I am looking for some help regarding network theory. Maybe there are just some buzzwords / keywords I don't know and I hope you can help me to find the correct term for my future research.
So, I am looking for a metric to find equal distributed nodes inside a graph. To be more precise, I want to find central/well connected nodes that are equalyl distributed. I know different centrality measures, but theses measures aim for centrality, hence they will be over represented in the center of a graph.
My idea was to first use natural cuts or something similar to split a graph into smaller subgraphs/communities/cuts and then make use of any centrality measures.
Is there a more elegant solution?
For a better understanding: Given is a multidigraph, representing a road network (fixed nodes). The task is to find 'central'/ well connected nodes like transportation hubs, with the condition, that they cover every region of the graph equally. With equal distributed I mean the distance on the graph (edgeweight).
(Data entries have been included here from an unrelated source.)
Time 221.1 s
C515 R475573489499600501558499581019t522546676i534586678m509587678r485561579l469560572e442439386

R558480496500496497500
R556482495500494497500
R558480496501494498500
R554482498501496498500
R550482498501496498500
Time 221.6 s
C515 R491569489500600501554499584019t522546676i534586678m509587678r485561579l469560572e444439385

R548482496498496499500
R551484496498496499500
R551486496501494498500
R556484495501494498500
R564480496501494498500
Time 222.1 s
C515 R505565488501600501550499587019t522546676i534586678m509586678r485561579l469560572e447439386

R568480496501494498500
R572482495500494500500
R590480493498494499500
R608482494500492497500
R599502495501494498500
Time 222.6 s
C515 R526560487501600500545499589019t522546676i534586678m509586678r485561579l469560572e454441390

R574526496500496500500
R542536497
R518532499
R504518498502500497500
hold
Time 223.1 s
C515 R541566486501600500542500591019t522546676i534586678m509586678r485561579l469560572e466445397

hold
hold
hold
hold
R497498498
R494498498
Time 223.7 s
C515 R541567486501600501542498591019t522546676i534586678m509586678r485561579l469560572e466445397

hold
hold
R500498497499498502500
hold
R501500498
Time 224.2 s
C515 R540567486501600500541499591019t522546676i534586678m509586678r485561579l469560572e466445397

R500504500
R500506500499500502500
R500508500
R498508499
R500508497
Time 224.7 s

I don't have any starting node. I don't know if it's feasible to calculate reachability or something similiar for every node in the graph.
Update: To make it more clear I try to use an example. Given is a road network of a city. The city has different districts. I try to find the most central nodes for each district. You can exchange the word 'district' with 'region','natural cut' or 'subgraph'. In the end I need a subset of nodes, that represents the differents districts equally (one central node for each district).
Thanks alot in advance for help/feedback!
Some formal buzzwords are "facility location" and even more specifically "metric k-center/vertex k-center", where you minimize the maximum distance/sum of distances to selected hubs. But I suppose you'll find more practical stuff starting from cluster analysis, specifically k-means clustering and variants, or community detection.